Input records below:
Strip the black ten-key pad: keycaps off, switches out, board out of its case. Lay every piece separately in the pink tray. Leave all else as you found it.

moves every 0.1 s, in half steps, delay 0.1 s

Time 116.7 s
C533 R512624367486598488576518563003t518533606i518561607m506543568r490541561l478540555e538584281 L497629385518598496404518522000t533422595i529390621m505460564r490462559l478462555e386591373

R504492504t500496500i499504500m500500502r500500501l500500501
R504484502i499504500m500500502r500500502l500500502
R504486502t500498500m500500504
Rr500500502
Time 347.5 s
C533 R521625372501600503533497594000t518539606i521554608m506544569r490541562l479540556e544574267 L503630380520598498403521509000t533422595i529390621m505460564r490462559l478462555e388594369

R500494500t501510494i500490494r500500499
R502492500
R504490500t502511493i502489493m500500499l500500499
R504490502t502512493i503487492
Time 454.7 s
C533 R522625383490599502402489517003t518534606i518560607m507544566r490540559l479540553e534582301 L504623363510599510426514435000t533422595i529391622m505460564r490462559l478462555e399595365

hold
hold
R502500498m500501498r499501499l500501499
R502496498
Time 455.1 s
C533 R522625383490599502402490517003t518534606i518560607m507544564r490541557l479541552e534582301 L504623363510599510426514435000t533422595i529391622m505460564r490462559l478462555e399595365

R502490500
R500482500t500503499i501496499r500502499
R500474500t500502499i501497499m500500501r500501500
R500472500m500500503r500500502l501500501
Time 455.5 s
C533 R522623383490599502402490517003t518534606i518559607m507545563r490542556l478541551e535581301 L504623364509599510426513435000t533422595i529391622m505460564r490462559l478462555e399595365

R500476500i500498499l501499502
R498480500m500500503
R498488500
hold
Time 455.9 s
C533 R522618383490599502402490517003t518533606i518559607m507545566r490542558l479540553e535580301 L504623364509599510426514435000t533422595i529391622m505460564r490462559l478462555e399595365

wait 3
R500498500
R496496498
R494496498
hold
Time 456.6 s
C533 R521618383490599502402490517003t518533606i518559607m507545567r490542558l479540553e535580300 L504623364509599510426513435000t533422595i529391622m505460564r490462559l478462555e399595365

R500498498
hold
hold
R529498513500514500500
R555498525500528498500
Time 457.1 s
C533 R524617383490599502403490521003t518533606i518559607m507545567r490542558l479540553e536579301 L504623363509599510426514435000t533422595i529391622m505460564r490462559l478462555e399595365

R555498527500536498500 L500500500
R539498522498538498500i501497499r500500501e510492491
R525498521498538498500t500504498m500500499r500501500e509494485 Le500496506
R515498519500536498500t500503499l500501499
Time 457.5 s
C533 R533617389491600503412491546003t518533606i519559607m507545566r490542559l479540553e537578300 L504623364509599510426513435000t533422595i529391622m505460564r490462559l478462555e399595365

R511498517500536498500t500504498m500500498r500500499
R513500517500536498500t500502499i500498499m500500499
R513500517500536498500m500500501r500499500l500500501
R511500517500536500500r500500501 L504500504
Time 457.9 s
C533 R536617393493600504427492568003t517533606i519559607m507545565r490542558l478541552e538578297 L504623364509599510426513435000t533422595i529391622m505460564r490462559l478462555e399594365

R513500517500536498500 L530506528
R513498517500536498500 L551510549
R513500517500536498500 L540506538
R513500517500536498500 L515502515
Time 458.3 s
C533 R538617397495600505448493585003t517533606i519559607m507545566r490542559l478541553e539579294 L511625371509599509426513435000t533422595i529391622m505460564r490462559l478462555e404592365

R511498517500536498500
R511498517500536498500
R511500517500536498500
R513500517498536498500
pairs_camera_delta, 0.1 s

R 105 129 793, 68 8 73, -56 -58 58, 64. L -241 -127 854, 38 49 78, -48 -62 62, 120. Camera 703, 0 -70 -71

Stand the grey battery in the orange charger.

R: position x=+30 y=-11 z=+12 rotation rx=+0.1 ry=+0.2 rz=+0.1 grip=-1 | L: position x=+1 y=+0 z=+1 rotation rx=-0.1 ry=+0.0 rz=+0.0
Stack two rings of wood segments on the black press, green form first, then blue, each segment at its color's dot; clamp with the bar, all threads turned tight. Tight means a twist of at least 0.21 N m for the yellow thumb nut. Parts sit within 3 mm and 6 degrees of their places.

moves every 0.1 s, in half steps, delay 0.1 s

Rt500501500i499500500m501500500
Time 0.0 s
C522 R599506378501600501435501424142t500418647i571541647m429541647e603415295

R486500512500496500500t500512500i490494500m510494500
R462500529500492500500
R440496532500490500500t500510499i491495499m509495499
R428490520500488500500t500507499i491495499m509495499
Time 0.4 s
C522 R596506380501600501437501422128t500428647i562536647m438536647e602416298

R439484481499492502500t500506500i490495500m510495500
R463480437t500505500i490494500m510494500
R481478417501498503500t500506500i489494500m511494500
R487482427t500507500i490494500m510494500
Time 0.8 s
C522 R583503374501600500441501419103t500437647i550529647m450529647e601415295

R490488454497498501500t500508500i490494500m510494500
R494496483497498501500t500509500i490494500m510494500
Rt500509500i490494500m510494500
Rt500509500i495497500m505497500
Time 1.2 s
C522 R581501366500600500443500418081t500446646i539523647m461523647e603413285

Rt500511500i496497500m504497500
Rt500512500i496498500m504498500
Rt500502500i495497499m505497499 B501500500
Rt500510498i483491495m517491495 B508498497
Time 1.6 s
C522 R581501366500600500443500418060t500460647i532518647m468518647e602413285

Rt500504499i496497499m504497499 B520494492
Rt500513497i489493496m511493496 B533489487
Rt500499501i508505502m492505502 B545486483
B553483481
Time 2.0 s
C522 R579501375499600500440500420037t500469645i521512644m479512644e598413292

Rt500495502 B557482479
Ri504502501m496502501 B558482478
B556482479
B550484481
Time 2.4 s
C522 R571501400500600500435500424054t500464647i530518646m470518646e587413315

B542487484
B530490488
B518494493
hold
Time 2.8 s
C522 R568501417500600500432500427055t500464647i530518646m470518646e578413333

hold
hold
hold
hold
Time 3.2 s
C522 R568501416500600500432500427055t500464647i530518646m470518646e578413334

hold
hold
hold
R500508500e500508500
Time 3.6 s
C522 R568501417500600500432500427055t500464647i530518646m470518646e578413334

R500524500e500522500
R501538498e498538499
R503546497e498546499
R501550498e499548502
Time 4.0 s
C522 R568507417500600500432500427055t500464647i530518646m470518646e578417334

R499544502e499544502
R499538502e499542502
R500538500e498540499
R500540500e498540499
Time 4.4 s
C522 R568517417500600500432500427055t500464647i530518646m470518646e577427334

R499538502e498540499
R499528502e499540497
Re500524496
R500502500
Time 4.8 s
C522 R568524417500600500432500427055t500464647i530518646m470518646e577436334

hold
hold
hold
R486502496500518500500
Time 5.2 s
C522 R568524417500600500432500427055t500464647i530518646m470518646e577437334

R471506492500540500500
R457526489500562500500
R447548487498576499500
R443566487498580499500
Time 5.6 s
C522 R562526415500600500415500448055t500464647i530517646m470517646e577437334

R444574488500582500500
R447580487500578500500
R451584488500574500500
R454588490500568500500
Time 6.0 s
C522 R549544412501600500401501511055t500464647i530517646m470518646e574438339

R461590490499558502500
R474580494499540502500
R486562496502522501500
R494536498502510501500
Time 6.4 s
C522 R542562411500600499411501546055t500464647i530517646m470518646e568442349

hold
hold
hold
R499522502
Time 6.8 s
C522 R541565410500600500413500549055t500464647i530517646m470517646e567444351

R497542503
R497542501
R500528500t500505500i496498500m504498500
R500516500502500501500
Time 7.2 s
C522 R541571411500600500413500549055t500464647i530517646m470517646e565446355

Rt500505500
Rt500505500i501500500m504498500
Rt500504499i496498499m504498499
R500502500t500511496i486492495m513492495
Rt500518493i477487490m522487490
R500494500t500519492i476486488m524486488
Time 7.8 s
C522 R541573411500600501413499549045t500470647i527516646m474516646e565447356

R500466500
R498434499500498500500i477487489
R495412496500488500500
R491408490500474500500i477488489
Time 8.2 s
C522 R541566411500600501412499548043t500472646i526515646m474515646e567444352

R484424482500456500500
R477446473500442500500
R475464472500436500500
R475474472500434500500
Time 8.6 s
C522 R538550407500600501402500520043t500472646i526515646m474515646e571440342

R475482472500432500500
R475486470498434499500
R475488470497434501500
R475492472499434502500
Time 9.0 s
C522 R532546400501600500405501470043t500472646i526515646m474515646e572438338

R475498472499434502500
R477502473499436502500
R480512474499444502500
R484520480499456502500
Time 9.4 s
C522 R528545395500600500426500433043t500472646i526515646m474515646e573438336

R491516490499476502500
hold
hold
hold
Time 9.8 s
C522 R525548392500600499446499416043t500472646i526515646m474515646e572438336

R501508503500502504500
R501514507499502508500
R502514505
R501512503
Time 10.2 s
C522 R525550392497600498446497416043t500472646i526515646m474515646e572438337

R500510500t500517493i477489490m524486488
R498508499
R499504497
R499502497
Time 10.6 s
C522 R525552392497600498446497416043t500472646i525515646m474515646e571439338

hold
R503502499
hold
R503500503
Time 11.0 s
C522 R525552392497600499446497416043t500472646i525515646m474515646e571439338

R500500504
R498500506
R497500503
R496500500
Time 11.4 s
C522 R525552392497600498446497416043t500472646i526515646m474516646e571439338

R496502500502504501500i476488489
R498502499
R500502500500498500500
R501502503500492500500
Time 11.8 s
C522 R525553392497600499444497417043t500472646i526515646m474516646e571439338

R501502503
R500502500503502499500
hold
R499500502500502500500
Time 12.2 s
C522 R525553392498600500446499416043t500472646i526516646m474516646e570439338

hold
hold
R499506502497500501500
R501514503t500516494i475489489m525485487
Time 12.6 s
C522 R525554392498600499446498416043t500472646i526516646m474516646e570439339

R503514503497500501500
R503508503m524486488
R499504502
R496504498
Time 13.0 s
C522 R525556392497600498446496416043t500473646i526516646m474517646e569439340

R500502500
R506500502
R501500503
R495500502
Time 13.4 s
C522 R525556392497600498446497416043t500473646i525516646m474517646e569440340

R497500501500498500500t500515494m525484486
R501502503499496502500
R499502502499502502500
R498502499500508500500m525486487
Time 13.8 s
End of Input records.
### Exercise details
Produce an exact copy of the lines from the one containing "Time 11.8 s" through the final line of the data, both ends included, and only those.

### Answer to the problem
Time 11.8 s
C522 R525553392497600499444497417043t500472646i526515646m474516646e571439338

R501502503
R500502500503502499500
hold
R499500502500502500500
Time 12.2 s
C522 R525553392498600500446499416043t500472646i526516646m474516646e570439338

hold
hold
R499506502497500501500
R501514503t500516494i475489489m525485487
Time 12.6 s
C522 R525554392498600499446498416043t500472646i526516646m474516646e570439339

R503514503497500501500
R503508503m524486488
R499504502
R496504498
Time 13.0 s
C522 R525556392497600498446496416043t500473646i526516646m474517646e569439340

R500502500
R506500502
R501500503
R495500502
Time 13.4 s
C522 R525556392497600498446497416043t500473646i525516646m474517646e569440340

R497500501500498500500t500515494m525484486
R501502503499496502500
R499502502499502502500
R498502499500508500500m525486487
Time 13.8 s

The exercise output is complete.